Trying to break the silence, I said, “I had the weirdest dream last night.” Which he became interested and said, “every dream you have is weird, by this time you should be familiar with it. It should be normal for you by now.” Tired of me complaining and saying the same thing repeatedly.

“Yeah… it should be if I don’t wake up and tediously tune myself rhythm of daily life all over again. Do you know how hard it is to do that? Sometimes I wish I was living in my dreams and other times, while dreaming, I wish I was awake.” I said with a sigh.

“No idea what you’re talking about. When I sleep it’s just blank and when I wake up, I feel rejuvenated and ready to continue my day. Not always ready... but I manage one way or the other. So what’s your latest dream?” he asked.

“It was that time we went on a holiday together. Remember? That trip on a beach somewhere on an island… can’t recall the name, but somewhere in Asia.” I responded while playing with the windshield, seeing it brush left and right at a consistent pace.

“Yeah… go on... and stop the windshield, it bothers me so much,” He said, looked at me and stopped eating.

I told him how pleasant the day was, with the warm sand enveloping our feet and voices of loitering around. He looked satisfied that I recalled this memory we shared. Then I told him experiences that I found weird. I told him that everything was so real that I felt the wind, the sentiment of that moment which was relaxing, calm and at peace while being bathed by the sun- I could even feel the sun on my skin. Felt how the humidity made me sweat and how the sweat washed away by the wind of the sea. But it’s like the more that scene becomes real, the more the emotions I felt that moment the more anxious I feel in the present, on my bed, a jabbing anxiety in my gut. As if I betrayed the present and ran away to the past- that I’m not allowed to own my life even though it forced its way whether I like it, or not. It's stupid really since all that information on how my senses were supposed to feel was in my brain and all I need to draw it out but it won’t let me. Like opening a file you wrote and a message pop up: corrupted document or unauthorized access detected- and the brain will ring the loudest alarm to tell me that an intruder has trespassed while that intruder was me.
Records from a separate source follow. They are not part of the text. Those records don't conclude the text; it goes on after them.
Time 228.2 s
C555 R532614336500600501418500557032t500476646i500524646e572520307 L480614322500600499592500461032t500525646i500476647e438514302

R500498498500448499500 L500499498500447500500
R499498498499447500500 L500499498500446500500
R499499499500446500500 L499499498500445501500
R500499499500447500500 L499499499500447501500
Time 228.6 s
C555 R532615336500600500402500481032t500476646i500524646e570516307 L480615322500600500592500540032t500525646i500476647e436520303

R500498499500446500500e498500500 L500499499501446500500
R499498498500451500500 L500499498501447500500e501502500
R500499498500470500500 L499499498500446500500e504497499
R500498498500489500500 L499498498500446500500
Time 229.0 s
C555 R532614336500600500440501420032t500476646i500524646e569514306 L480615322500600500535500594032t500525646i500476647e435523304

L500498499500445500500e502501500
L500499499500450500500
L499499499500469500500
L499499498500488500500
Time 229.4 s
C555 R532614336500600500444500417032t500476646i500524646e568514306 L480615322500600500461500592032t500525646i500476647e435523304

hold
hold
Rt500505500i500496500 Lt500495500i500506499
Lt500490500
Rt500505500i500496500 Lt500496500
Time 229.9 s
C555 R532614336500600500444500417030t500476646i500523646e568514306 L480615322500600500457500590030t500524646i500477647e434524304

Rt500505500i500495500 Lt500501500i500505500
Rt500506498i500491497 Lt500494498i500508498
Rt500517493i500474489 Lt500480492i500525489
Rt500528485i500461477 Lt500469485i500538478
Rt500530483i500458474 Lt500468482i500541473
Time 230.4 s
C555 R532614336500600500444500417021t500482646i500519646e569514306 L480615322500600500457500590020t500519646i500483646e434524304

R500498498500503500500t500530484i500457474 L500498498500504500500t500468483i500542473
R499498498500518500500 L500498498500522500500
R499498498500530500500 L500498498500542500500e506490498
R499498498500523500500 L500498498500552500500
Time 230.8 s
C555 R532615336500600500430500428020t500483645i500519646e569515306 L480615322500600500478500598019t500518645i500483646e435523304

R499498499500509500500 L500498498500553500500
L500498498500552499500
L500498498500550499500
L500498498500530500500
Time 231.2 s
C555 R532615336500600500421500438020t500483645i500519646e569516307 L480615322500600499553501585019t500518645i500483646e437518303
He gave me a weird look after I told him that experience saying, “all that happened to me is blank than wake up, but I get you, when you say the past doesn’t really feel like it's there you know?”

I gave a nod, “Yep that’s what I meant and it's slowly driving me insane to doubt that all that happened was not there?”

We sat down in silence together watching people as they slowly leave the diner leaving the cashier standing there alone, her idle face accustomed to the excruciating silence as the clock ticks by the night. I rolled up the window and turned on the heater as the weather cools down and threw both our Styrofoam plate out the window. As I turned on the engine, thinking it was time to go to, my friend spoke. I turned off the engine.

“Last night my father came home drunk, again,” he said out of nowhere. Playing with the lights in the car.

“What happened again, I asked?” I asked sympathetically feeling bad going about my weird dream while he has much more important things going on. 

“Yeah, but this time was different… not different but something struck me. I’ve been thinking about it for months… days, - always stuck in my head whenever I blank out. That eye contact we made with each other left me unsettled. I was sitting on the sofa and heard the door open” he paused.


“Then what happened?” I inquired further, wanting to know more about this new discovery of his.

“That time I realized that the look my father gave me wasn’t anger or disappointment, but that of a tormented soul- full of regret, anguish, and on the edge of begging for forgiveness. It’s funny how the same look could show anger, other times sorrow, desperation which makes it damn hard to figure out what the other person is truly thinking.” he said.

“But your dad was really prideful, right? never said sorry for anyone… he didn’t even say, sorry to me when he bumped my car when I parked in front of your house- made it look like it didn’t happen”, I commented for clarity.

“that’s true when he’s sober... But when you’re intoxicated, parts of you you have had the will to ignore creeps up. Flashes and fragments and bit by bit I could really piece things together, piece his mind together”

“You knew what happened when I was a kid, right? I would often run to your house when my parents fight, screaming and shouting, told you all the details that made my dad looked like a demon scarier than those in the depiction of hell. Like he would go home and vent frustrations from working long hours towards the whole family. He had an affair which he never admitted-things add up. He needs to learn to let it go- let his a sense of guilt. What I saw last night most likely range in the inextinguishable pangs of guilt…” he recalled.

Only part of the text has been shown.